The clearest proof of US risk:
the “15% tariff” episode
If anyone doubts that US policy risk is immediate, we only have to view at what already happened. In a public release dated November 16, 2025, T&T’s Minisattempt of Foreign and Caricom Affairs reported that the US restored zero tariffs on key nitrogen and phosphate fertilisers—including anhydrous ammonia, urea, and UAN—after these products had been subjected to a 15% tariff earlier in 2025. The same release notes that in 2024, T&T exported approximately $3 billion in anhydrous ammonia, urea, and UAN to the United States.
This figure is significant as it assigns a monetary value to policy volatility. A 15% tariff on $3 billion implies roughly $450 million in border-cost pressure on one product group—regardless of whether that cost is paid by the purchaseer, absorbed by the seller, or shared through margins. In commodity markets, this is precisely the kind of modify that can relocate cargoes, reduce utilisation, and weaken bargaining power quickly.
So while CBAM will shape competitiveness in Europe, US trade policy can deliver immediate, high-magnitude shocks to a key export stream.
Who will “handle” CBAM—
and where T&T is exposed
There is another dimension to CBAM that T&T must address honestly: the State does not directly sell ammonia and petrochemical cargoes into global markets.
T&T primarily sells natural gas to industrial plants and value chains operated by multinational producers. The counattempt earns mainly through gas revenue and taxes linked to export activity. Export marketing, destination choices, and any rerouting decisions are typically created by corporate groups and their trading arms.
That is why it is reasonable to declare that multinationals will be well equipped to handle CBAM. CBAM is paperwork, reporting, verification, compliance calconcludears, and optimisation around a new cost line—exactly the kind of complexity large corporate groups manage for a living.
But that does not mean T&T is protected. The national exposure is not only commercial—it is fiscal.
If CBAM increases costs in EU-facing transactions, firms will respond. They can renereceivediate contract terms, shift cargo routes, re-benchmark prices, or reallocate margin across affiliates. And T&T has long had legitimate concerns about transfer pricing and offshore marketing structures that can reduce the taxable value captured at home even when plants are operating and exports are strong. In a carbon-priced world, the risk is that CBAM becomes another “explainable” cost line applyd to thin local taxable margins unless the State has clear rules, strong audits, and modern enforcement tools.
Put bluntly: CBAM may be handled by multinationals, but the counattempt must ensure it doesn’t become another invisible leak between the jetty and the Treasury.
The policy conclusion: manage CBAM precisely, prioritise US stability, protect the fiscal take
A sensible national stance going into 2026 should do three things at once.
First, treat CBAM as a tarreceiveed compliance and competitiveness challenge focapplyd on the fertiliser chain.
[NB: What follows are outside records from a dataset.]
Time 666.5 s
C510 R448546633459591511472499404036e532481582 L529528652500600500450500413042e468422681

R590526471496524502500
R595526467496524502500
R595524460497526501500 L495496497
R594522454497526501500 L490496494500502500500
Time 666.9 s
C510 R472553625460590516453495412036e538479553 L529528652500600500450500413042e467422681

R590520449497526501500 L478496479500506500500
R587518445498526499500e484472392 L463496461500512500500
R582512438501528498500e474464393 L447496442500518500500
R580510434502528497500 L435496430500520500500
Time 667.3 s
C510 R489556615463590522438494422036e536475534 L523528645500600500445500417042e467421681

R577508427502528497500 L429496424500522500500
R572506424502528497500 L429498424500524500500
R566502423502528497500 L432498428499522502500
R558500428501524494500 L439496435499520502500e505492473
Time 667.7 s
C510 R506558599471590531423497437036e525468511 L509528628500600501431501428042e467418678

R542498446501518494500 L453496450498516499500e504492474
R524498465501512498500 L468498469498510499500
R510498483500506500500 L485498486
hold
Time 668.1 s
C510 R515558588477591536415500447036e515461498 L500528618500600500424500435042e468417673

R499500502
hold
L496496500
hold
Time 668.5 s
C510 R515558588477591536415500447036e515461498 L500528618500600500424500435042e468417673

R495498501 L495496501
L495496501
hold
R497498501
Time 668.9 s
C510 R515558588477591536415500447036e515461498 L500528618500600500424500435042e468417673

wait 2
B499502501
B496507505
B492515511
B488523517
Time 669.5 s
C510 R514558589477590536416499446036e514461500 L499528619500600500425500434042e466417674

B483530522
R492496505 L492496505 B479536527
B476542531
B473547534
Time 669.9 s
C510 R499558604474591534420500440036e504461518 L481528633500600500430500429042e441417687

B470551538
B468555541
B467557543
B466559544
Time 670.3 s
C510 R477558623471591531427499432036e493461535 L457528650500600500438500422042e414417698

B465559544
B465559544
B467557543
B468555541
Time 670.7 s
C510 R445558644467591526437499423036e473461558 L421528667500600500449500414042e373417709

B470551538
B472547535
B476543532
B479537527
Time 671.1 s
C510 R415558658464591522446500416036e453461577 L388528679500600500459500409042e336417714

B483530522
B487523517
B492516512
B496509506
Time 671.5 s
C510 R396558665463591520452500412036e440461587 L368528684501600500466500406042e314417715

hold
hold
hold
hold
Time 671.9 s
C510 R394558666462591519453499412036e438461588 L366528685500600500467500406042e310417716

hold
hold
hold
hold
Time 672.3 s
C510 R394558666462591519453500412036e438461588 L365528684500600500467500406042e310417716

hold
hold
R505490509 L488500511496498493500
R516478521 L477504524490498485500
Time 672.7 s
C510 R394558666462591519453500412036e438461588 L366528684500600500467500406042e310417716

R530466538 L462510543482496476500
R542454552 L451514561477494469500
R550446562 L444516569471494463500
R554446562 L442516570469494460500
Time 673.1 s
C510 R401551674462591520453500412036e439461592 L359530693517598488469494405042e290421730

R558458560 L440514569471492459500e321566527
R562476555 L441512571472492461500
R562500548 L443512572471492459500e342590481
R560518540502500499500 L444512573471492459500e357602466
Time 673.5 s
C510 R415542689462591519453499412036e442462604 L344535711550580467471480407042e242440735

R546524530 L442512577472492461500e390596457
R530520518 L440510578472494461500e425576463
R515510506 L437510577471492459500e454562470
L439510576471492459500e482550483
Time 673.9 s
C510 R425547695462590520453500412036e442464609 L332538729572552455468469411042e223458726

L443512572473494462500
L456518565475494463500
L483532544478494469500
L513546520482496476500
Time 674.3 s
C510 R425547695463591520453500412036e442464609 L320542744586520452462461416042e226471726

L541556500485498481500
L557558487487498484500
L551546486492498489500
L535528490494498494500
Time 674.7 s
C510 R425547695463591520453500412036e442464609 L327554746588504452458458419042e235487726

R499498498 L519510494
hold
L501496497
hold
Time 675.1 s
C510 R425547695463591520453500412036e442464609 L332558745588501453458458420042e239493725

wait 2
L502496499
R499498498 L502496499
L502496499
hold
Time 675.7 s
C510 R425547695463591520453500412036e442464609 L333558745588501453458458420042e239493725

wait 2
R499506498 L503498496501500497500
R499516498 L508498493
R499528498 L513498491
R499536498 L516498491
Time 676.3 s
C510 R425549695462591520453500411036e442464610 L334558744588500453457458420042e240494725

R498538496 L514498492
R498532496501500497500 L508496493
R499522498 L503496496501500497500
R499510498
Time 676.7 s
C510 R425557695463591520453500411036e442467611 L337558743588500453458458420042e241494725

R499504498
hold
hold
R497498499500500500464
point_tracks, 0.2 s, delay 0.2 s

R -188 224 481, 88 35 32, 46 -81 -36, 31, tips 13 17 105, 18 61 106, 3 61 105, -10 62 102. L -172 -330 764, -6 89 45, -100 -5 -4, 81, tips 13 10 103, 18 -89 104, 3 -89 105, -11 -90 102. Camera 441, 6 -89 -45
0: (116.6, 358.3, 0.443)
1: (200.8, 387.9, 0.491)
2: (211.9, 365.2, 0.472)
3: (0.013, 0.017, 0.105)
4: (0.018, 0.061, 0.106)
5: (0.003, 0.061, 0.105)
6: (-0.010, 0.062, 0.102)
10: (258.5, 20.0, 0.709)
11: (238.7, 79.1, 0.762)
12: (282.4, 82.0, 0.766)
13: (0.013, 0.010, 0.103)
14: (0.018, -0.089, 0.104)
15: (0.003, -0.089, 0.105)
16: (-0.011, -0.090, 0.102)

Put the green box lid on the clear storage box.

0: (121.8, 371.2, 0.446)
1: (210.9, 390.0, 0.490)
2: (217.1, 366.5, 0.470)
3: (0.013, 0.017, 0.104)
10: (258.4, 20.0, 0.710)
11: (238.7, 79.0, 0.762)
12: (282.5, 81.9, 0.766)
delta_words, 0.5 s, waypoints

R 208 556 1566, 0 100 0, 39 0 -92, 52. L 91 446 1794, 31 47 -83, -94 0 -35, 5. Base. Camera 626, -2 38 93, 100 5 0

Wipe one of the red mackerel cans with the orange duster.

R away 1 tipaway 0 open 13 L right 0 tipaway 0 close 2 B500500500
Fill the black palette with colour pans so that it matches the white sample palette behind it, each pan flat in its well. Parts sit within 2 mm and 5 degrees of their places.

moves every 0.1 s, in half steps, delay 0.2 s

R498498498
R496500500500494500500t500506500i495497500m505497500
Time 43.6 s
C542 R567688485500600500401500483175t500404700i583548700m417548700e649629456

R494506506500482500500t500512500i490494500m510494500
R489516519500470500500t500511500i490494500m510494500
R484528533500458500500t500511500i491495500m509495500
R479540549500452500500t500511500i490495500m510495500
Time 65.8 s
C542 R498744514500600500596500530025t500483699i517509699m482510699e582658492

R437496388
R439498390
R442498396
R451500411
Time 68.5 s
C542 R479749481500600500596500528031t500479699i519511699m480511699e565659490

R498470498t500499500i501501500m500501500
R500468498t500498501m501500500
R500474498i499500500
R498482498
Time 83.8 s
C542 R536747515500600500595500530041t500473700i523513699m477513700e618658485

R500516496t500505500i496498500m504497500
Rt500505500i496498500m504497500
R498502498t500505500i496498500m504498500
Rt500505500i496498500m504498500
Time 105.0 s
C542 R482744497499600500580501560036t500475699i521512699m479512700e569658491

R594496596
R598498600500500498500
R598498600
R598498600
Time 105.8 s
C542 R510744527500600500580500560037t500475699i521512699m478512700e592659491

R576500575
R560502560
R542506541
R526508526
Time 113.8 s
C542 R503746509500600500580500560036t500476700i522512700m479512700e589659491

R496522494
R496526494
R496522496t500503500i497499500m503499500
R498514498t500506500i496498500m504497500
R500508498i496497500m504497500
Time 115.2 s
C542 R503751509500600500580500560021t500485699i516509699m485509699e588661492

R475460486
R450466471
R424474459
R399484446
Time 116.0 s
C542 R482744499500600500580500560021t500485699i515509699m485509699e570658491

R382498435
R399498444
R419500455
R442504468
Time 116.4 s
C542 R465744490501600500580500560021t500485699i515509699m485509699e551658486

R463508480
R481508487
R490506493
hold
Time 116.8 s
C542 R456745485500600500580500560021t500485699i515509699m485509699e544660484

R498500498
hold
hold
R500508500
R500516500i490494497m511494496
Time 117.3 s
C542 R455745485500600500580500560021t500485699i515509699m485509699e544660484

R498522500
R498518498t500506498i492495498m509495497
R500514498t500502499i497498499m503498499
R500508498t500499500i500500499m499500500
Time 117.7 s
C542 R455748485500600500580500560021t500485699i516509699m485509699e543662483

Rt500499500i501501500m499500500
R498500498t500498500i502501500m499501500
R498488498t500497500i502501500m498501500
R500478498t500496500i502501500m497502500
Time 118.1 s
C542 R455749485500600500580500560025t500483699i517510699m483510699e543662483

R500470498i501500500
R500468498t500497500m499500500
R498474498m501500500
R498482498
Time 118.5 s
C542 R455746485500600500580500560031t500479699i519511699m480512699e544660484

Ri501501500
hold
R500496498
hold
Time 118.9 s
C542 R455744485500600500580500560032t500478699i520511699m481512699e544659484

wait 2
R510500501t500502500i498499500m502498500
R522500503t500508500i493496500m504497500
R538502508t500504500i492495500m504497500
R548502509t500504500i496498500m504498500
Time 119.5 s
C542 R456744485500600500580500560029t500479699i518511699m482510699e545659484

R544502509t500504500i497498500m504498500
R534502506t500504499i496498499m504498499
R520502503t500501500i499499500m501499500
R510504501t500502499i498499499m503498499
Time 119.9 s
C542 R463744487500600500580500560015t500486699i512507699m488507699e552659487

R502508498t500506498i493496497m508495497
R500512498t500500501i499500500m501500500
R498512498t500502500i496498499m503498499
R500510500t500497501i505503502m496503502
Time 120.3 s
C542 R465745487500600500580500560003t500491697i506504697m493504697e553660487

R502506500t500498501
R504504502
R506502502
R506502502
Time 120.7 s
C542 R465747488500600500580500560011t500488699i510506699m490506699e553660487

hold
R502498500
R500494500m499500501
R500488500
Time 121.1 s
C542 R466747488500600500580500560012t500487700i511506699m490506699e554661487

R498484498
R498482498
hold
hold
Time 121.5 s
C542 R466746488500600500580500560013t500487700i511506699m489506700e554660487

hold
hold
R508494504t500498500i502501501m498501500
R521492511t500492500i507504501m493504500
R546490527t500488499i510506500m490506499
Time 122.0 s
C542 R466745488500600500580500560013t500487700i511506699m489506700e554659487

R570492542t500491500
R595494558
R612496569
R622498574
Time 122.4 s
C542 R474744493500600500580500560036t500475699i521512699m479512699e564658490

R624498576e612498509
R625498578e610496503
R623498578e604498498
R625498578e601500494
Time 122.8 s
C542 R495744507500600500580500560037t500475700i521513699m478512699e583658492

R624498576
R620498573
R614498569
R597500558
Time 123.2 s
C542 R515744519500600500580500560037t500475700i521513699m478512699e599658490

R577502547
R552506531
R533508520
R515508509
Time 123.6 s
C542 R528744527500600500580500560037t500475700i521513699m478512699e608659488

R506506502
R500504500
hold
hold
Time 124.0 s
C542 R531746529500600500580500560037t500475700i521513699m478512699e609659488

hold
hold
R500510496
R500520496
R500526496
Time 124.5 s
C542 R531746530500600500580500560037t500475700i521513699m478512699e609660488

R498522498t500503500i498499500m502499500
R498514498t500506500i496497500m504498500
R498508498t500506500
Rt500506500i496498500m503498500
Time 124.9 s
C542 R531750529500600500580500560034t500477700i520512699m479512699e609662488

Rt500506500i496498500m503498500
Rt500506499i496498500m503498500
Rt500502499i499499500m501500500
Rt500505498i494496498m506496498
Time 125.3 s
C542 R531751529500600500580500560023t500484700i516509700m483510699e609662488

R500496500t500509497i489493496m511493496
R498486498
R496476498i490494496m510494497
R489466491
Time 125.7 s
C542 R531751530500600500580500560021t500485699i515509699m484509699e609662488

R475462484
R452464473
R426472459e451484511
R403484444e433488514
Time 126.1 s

That means credible, product-level emissions measurement and reporting, and a practical decarbonisation strategy that lowers embedded emissions over time.
Second, treat the US relationship as the higher priority strategic trade file. Figure 1A displays why: the US is the market that anchors the national export portfolio, and policy volatility there can impose very large shocks quickly—as the 15% tariff episode demonstrated.
Third, protect the State’s revenue as companies adjust strategies. If CBAM accelerates rerouting, repricing, and new cost allocations, T&T must strengthen fiscal guardrails: modern transfer pricing rules, stronger audit capacity, and clear treatment of what costs are deductible and where profits are booked when markets shift.
If we receive that hierarchy right—precision on CBAM, placing priority on our US partnership, and discipline in protecting the tax base—T&T can manage CBAM without exaggeration, and safeguard the export earnings that keep the economy running.